- Decades:: 2000s; 2010s; 2020s;
- See also:: Other events of 2025; Timeline of Salvadoran history;

= 2025 in El Salvador =

Events in the year 2025 in El Salvador.

== Incumbents ==
- President: Nayib Bukele
- Vice President: Félix Ulloa

==Events==
===January ===
- 5 January – A magnitude 6.2 earthquake hits off the coast of La Paz Department, injuring two people and damaging 10 homes.

===February===
- 3 February – El Salvador and the United States reach an agreement allowing for the incarceration of migrants and imprisoned US citizens in Salvadoran prisons.
- 4 February – A Salvadoran military contingent arrives in Haiti to assist in the UN-backed security mission there.
- 19 February – The United States designates MS-13 as a terrorist organization.
- 20 February – Canada designates MS-13 as a terrorist organization.

===April===
- 17 April – U.S. Senator Chris Van Hollen (D-MD) meets with Kilmar Abrego Garcia in El Salvador to push for his release.

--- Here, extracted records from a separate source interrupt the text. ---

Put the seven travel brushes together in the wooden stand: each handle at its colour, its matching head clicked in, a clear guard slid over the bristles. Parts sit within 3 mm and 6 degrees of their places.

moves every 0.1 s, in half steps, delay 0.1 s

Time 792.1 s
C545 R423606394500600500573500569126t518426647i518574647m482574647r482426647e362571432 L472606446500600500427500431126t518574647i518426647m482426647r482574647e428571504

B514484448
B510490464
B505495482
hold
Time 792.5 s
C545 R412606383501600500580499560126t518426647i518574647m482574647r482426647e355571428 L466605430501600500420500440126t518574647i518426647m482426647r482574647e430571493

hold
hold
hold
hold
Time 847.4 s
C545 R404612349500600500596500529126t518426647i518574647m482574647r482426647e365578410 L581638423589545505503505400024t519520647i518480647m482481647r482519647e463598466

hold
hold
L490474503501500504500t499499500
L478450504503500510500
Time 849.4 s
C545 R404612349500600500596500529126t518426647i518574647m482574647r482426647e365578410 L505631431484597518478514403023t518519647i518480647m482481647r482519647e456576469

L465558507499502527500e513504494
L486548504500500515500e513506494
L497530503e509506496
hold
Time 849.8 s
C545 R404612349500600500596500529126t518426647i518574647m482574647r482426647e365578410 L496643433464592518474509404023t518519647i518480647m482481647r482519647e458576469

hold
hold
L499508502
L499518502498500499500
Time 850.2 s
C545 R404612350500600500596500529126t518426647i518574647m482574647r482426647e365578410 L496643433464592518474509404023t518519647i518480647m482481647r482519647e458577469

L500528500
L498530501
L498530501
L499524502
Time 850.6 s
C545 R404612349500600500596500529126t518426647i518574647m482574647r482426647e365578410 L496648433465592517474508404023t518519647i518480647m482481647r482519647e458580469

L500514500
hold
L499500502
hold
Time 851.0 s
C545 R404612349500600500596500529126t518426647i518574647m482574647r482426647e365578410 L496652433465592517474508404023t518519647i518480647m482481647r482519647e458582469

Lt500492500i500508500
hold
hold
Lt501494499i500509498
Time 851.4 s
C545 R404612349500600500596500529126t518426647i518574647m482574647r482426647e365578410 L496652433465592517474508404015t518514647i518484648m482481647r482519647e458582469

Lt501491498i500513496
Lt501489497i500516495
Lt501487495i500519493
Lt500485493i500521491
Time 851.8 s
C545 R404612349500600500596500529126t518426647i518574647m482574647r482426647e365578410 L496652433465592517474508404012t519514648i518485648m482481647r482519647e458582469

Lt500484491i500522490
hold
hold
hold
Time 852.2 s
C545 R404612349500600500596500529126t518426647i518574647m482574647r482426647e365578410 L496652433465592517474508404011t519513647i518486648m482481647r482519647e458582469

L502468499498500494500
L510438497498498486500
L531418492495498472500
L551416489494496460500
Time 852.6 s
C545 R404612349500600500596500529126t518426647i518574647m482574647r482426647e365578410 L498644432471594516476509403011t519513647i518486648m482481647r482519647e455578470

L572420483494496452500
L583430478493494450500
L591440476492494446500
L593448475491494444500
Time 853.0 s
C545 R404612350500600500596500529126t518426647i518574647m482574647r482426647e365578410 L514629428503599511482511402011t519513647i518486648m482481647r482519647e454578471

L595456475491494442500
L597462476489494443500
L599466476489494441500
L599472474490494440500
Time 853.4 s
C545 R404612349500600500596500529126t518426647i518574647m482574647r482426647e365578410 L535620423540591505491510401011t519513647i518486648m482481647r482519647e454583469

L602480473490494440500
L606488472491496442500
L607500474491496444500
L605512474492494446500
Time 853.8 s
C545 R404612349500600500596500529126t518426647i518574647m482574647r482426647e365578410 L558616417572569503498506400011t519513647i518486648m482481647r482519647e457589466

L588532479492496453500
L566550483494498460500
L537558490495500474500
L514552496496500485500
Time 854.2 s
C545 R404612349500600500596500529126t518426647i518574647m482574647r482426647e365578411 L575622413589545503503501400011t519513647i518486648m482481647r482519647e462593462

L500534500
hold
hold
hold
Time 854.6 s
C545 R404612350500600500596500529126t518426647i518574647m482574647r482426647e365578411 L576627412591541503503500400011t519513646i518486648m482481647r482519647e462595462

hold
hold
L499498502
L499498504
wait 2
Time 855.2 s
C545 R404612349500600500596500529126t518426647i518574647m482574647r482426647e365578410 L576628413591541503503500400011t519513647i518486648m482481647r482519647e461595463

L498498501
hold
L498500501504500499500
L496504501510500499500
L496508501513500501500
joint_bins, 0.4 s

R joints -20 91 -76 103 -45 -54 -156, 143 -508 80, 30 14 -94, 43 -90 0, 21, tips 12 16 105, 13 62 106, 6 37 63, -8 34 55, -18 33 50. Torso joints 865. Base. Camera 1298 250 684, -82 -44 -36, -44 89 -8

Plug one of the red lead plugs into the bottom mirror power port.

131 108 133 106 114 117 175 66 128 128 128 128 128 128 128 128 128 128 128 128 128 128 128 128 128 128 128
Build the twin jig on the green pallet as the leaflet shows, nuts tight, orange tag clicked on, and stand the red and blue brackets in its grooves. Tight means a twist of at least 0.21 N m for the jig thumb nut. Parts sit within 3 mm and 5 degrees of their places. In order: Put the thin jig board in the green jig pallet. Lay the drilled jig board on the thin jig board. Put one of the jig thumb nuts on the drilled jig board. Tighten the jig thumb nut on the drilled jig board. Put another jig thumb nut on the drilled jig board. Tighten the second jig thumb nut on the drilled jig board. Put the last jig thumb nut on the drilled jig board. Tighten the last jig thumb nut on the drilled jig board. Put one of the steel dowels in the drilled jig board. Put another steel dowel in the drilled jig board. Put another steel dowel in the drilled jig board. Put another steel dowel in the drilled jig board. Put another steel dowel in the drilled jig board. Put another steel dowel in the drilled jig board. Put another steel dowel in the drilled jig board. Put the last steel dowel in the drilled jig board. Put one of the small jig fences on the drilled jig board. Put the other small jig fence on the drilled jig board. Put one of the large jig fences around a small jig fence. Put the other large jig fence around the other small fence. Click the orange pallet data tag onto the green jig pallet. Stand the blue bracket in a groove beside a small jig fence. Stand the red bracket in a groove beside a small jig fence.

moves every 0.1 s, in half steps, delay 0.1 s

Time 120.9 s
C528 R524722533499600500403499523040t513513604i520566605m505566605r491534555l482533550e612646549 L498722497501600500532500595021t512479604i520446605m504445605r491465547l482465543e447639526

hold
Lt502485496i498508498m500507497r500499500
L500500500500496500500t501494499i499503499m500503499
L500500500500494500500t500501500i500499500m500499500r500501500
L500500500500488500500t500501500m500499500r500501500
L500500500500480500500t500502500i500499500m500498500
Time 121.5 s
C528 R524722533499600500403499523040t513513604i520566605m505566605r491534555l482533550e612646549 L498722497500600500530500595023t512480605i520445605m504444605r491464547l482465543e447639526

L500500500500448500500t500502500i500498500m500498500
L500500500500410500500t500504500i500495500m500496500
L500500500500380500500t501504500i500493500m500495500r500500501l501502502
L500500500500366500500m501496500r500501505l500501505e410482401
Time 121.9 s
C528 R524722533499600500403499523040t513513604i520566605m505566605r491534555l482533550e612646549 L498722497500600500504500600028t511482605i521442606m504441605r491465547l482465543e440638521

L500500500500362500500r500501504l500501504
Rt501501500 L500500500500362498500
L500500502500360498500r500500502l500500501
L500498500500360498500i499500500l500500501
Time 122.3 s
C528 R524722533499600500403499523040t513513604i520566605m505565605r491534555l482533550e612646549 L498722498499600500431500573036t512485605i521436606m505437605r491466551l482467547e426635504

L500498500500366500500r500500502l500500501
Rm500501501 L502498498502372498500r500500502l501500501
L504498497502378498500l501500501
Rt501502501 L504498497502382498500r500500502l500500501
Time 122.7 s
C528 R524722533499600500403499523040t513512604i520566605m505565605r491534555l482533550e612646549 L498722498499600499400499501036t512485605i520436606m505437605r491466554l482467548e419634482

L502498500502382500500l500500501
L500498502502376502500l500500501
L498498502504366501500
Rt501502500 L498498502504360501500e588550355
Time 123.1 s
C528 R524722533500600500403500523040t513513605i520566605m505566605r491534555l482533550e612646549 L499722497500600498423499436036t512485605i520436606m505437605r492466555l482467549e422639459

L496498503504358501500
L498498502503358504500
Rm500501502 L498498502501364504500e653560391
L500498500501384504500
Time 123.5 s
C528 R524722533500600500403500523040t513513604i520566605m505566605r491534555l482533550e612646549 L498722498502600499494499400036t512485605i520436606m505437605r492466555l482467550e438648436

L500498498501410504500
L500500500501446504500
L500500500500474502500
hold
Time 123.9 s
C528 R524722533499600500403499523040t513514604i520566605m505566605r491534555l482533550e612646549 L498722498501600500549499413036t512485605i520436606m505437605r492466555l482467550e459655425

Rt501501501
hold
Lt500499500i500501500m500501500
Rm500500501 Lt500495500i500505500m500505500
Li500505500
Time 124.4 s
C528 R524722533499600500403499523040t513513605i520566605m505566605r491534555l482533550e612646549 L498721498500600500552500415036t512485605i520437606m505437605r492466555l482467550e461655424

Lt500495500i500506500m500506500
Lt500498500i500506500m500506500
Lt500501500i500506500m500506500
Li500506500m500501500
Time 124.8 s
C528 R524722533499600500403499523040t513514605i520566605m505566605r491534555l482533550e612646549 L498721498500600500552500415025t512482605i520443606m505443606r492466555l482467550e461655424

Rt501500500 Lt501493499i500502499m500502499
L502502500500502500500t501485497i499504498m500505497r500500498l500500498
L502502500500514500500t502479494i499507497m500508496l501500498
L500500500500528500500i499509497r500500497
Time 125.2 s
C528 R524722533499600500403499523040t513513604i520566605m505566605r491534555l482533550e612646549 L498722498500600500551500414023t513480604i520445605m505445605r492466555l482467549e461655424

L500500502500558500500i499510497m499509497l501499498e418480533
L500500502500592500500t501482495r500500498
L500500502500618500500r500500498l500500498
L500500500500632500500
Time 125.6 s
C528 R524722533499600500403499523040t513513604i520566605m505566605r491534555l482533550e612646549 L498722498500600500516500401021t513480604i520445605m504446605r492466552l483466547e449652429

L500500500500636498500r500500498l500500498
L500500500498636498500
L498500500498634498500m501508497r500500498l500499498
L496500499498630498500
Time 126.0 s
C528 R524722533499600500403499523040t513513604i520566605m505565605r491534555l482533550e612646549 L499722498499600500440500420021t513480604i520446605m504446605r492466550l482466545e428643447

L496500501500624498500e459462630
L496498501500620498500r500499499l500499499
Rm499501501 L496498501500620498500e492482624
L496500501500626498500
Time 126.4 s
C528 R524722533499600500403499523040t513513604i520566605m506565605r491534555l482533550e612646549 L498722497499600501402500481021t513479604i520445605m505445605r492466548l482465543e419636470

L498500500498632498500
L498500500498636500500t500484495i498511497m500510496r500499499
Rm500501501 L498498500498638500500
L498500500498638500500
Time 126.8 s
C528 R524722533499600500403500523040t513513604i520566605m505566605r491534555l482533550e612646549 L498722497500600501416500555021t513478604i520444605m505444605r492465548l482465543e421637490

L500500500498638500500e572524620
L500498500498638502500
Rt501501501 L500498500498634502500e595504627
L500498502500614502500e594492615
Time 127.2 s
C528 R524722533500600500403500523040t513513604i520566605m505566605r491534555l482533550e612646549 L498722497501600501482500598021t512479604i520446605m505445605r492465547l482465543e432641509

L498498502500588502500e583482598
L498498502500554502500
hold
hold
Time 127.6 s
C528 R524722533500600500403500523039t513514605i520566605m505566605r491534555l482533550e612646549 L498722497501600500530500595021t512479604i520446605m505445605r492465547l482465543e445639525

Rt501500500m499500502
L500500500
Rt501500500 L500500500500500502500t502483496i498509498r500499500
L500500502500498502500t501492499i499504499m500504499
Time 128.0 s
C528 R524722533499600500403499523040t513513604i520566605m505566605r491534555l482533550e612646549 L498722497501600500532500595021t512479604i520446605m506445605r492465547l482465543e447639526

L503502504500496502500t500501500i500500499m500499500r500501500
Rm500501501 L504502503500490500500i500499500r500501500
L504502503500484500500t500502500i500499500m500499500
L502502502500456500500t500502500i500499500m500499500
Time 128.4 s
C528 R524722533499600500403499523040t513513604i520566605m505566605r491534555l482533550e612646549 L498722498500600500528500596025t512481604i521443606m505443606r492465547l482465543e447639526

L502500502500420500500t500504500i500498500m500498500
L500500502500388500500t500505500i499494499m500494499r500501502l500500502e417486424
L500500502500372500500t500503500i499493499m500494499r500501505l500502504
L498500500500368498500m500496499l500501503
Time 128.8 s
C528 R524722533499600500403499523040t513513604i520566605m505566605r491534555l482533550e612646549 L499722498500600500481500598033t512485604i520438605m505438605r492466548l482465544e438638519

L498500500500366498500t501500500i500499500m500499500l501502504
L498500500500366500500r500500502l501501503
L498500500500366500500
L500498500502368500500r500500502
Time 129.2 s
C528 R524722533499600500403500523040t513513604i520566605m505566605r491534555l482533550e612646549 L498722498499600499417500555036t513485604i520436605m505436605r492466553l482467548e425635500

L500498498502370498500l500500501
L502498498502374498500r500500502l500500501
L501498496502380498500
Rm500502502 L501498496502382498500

The move comes hours after being previously denied a meeting with him.

===May===
- 18 May – Lawyer and human rights activist Ruth Eleonora López is arrested on charges of corruption when she was an adviser at the Supreme Electoral Court in 2014 to 2021.

===June===
- 3 June – A jury in Chalatenango convicts former Defense Minister José Guillermo García and two other army officers for the murder of four Dutch journalists during the Salvadoran Civil War in 1982 and sentences them to 15 years' imprisonment.

===July===
- 9 July – El Salvador recalls its ambassador to Mexico, Rosa Delmy Cañas, after Mexican authorities claim that it had intercepted an aircraft transporting 428 kilograms of cocaine that originated from El Salvador.
- 18 July – Ten Americans held in Venezuela are released as part of an exchange with the United States that also sees the release of 252 Venezuelans deported from the U.S. and detained at CECOT in El Salvador.
- 31 July – The Legislative Assembly of El Salvador approves amendments to the constitution abolishing presidential term limits, eliminating runoff voting, and increasing the presidential term's duration to six years.

===August===
- 15 August – The Legislative Assembly of El Salvador approves a bill extending detention for suspects in organized crime to up to 36 months.

===September===
- 9 September – Authorities seize packages containing 1.4 tons of cocaine found floating off the coast of El Cordoncillo.

===December===
- 21 December – The Attorney General's Office announces sentences of up to 1,335 years for 248 members of MS-13 who were convicted on at least 85 charges of homicide and disappearances.

== Holidays ==
Source:

- 1 January — New Year's Day
- 17 April – Maundy Thursday
- 18 April – Good Friday
- 19 April – Easter Saturday
- 1 May	– Labour Day
- 10 May – Mother's Day
- 17 June – Father's Day
- 6 August – Feast of San Salvador
- 15 September – Independence Day
- 2 November – All Saints' Day
- 25 December – Christmas Day

== Deaths ==
- 21 January — Mauricio Funes, 65, president (2009–2014).
- 20 August — Enrique Borgo Bustamante, 96, vice president (1994–1999).